- Coordinates: 41°23′37″N 87°22′01″W﻿ / ﻿41.39361°N 87.36694°W
- Country: United States
- State: Indiana
- County: Lake

Government
- • Type: Indiana township
- • Trustee: Paul Bremer

Area
- • Total: 39.94 sq mi (103.4 km^{2})
- • Land: 39.35 sq mi (101.9 km^{2})
- • Water: 0.59 sq mi (1.5 km^{2})
- Elevation: 758 ft (231 m)

Population (2020)
- • Total: 38,630
- • Density: 806.9/sq mi (311.5/km^{2})
- FIPS code: 18-11476
- GNIS feature ID: 453184

= Center Township, Lake County, Indiana =

Center Township is one of eleven townships in Lake County, Indiana, United States. As of the 2020 census, its population was 38,630, containing 15,192 housing units, up from 31,756 in 2010.

Historical population
| Census | Pop. | Note | %± |
| 1890 | 2,894 |  | — |
| 1900 | 3,372 |  | 16.5% |
| 1910 | 3,602 |  | 6.8% |
| 1920 | 4,312 |  | 19.7% |
| 1930 | 5,540 |  | 28.5% |
| 1940 | 6,804 |  | 22.8% |
| 1950 | 11,047 |  | 62.4% |
| 1960 | 17,184 |  | 55.6% |
| 1970 | 21,946 |  | 27.7% |
| 1980 | 24,017 |  | 9.4% |
| 1990 | 24,369 |  | 1.5% |
| 2000 | 26,191 |  | 7.5% |
| 2010 | 31,756 |  | 21.2% |
| 2020 | 38,630 |  | 21.6% |
Source: US Decennial Census

==Geography==
According to the 2010 census, the township has a total area of 39.94 sqmi, of which 39.35 sqmi (or 98.52%) is land and 0.59 sqmi (or 1.48%) is water.
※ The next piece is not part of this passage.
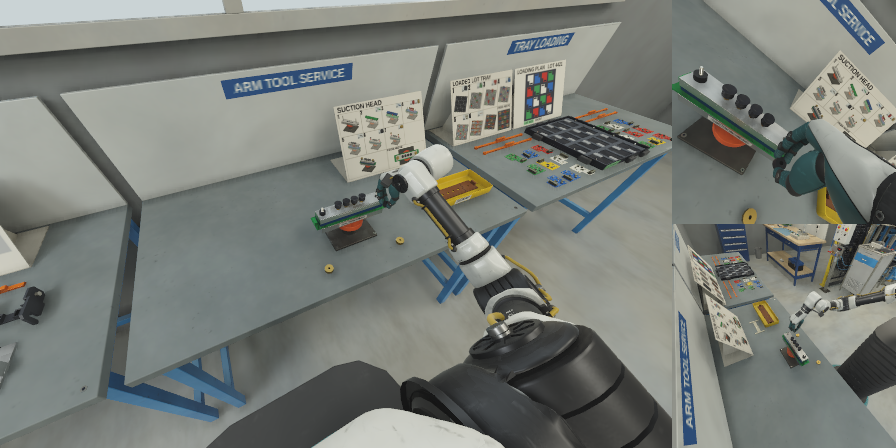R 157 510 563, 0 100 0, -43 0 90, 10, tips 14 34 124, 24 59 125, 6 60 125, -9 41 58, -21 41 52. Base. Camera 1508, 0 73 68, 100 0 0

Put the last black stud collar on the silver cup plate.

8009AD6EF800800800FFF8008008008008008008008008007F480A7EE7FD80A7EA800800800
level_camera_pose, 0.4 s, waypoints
The township includes the city of Crown Point as well as portions of the town of Cedar Lake.

== Center Township Trustee ==
Paul Bremer

==Education==
Center Township residents are eligible to obtain a free library card from the Crown Point Community Public Library in Crown Point or Winfield.

Center Township, along with Winfield Township, is served by the Crown Point Community School Corporation which includes Crown Point High School.